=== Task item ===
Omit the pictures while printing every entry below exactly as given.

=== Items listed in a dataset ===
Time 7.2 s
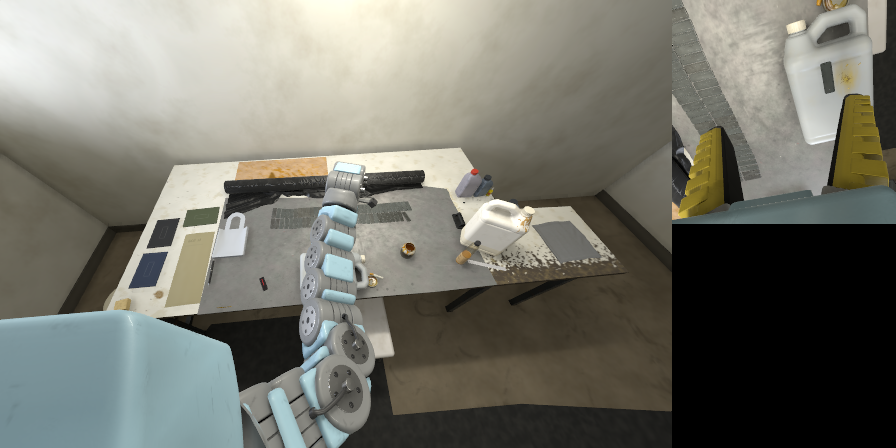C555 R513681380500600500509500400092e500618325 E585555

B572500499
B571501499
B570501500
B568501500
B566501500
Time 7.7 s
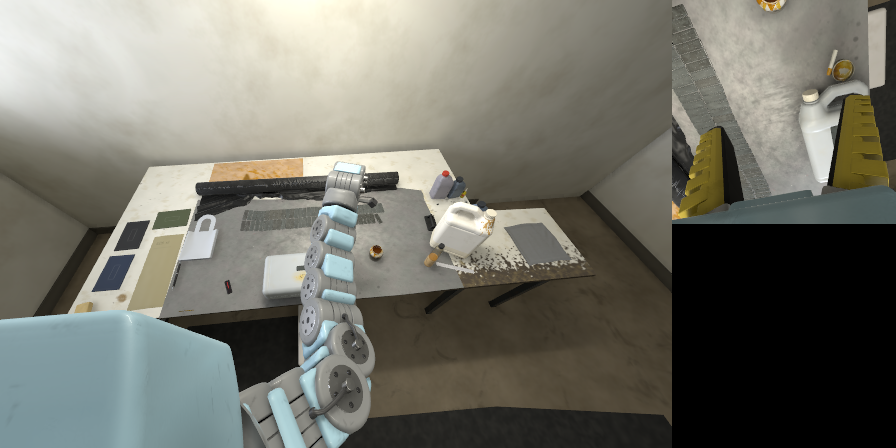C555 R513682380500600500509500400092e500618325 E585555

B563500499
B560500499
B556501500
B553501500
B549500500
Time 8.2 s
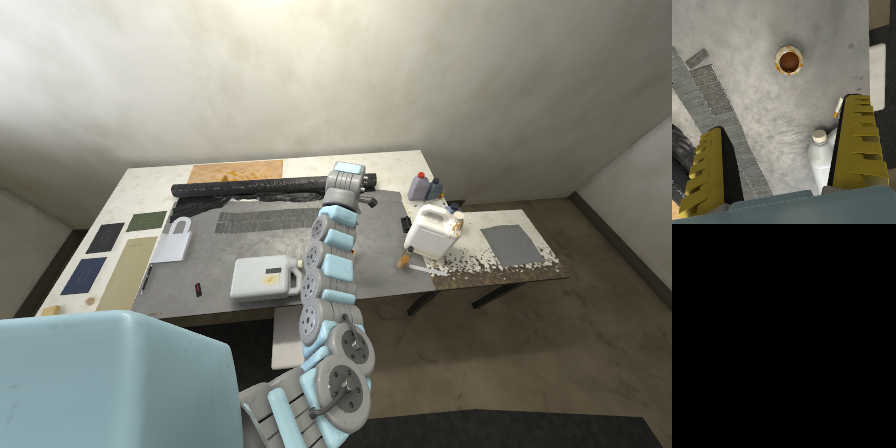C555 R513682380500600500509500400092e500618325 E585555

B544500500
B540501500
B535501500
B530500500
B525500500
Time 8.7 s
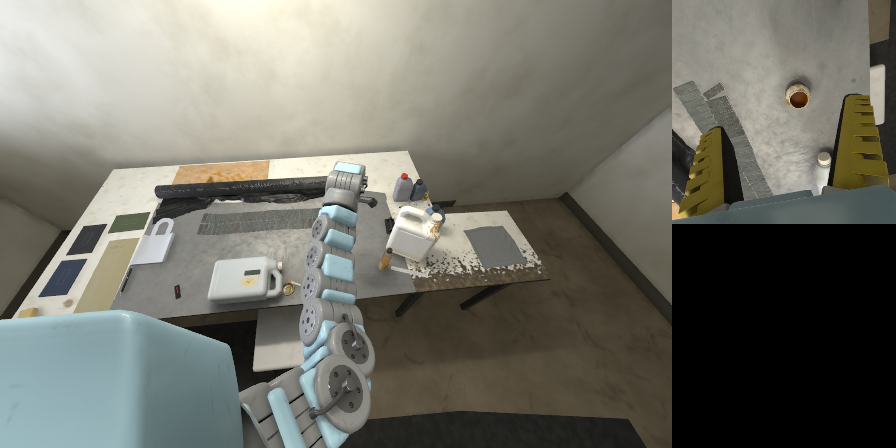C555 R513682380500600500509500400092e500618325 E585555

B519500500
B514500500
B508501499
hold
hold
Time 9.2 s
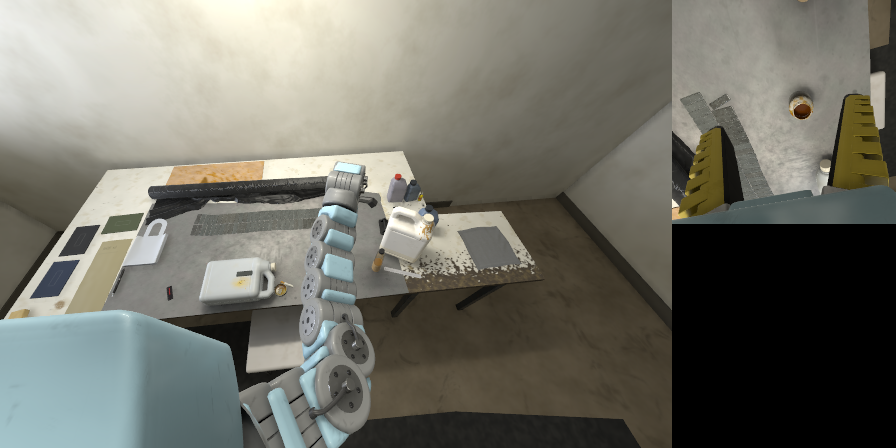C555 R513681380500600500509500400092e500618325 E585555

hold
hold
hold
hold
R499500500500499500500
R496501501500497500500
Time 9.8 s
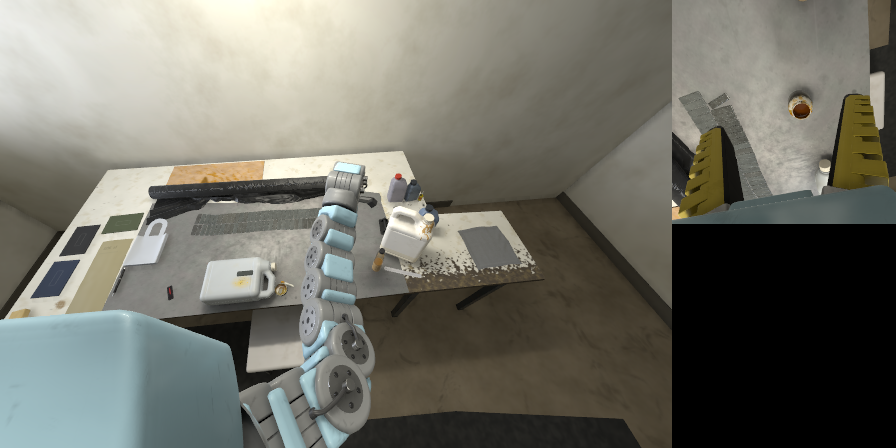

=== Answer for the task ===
Time 7.2 s
C555 R513681380500600500509500400092e500618325 E585555

B572500499
B571501499
B570501500
B568501500
B566501500
Time 7.7 s
C555 R513682380500600500509500400092e500618325 E585555

B563500499
B560500499
B556501500
B553501500
B549500500
Time 8.2 s
C555 R513682380500600500509500400092e500618325 E585555

B544500500
B540501500
B535501500
B530500500
B525500500
Time 8.7 s
C555 R513682380500600500509500400092e500618325 E585555

B519500500
B514500500
B508501499
hold
hold
Time 9.2 s
C555 R513681380500600500509500400092e500618325 E585555

hold
hold
hold
hold
R499500500500499500500
R496501501500497500500
Time 9.8 s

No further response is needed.